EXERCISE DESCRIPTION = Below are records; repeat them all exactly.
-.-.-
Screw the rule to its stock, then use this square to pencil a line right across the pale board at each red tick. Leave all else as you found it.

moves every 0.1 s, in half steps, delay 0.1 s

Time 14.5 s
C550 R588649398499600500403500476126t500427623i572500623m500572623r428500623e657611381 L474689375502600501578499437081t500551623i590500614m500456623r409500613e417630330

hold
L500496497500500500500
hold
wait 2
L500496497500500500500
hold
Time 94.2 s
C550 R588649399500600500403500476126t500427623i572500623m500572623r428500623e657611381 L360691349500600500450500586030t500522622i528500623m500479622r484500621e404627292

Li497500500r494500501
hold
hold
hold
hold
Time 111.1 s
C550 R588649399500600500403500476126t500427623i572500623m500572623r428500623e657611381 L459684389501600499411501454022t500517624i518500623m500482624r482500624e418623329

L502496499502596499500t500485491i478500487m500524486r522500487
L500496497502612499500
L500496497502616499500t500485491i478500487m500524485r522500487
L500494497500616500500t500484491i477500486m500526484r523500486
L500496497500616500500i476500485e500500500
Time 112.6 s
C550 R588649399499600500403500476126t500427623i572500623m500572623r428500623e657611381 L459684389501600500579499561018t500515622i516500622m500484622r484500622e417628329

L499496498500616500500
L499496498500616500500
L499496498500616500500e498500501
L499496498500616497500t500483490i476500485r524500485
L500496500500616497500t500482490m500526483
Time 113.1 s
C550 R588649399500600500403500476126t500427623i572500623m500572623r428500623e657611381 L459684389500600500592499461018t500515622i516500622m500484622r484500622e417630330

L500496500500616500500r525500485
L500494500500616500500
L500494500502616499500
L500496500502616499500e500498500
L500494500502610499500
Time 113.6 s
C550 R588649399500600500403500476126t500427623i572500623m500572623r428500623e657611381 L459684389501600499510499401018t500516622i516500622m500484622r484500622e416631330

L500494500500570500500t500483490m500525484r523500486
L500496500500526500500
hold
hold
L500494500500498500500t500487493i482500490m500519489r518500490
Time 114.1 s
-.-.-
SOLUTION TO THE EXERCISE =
Screw the rule to its stock, then use this square to pencil a line right across the pale board at each red tick. Leave all else as you found it.

moves every 0.1 s, in half steps, delay 0.1 s

Time 14.5 s
C550 R588649398499600500403500476126t500427623i572500623m500572623r428500623e657611381 L474689375502600501578499437081t500551623i590500614m500456623r409500613e417630330

hold
L500496497500500500500
hold
wait 2
L500496497500500500500
hold
Time 94.2 s
C550 R588649399500600500403500476126t500427623i572500623m500572623r428500623e657611381 L360691349500600500450500586030t500522622i528500623m500479622r484500621e404627292

Li497500500r494500501
hold
hold
hold
hold
Time 111.1 s
C550 R588649399500600500403500476126t500427623i572500623m500572623r428500623e657611381 L459684389501600499411501454022t500517624i518500623m500482624r482500624e418623329

L502496499502596499500t500485491i478500487m500524486r522500487
L500496497502612499500
L500496497502616499500t500485491i478500487m500524485r522500487
L500494497500616500500t500484491i477500486m500526484r523500486
L500496497500616500500i476500485e500500500
Time 112.6 s
C550 R588649399499600500403500476126t500427623i572500623m500572623r428500623e657611381 L459684389501600500579499561018t500515622i516500622m500484622r484500622e417628329

L499496498500616500500
L499496498500616500500
L499496498500616500500e498500501
L499496498500616497500t500483490i476500485r524500485
L500496500500616497500t500482490m500526483
Time 113.1 s
C550 R588649399500600500403500476126t500427623i572500623m500572623r428500623e657611381 L459684389500600500592499461018t500515622i516500622m500484622r484500622e417630330

L500496500500616500500r525500485
L500494500500616500500
L500494500502616499500
L500496500502616499500e500498500
L500494500502610499500
Time 113.6 s
C550 R588649399500600500403500476126t500427623i572500623m500572623r428500623e657611381 L459684389501600499510499401018t500516622i516500622m500484622r484500622e416631330

L500494500500570500500t500483490m500525484r523500486
L500496500500526500500
hold
hold
L500494500500498500500t500487493i482500490m500519489r518500490
Time 114.1 s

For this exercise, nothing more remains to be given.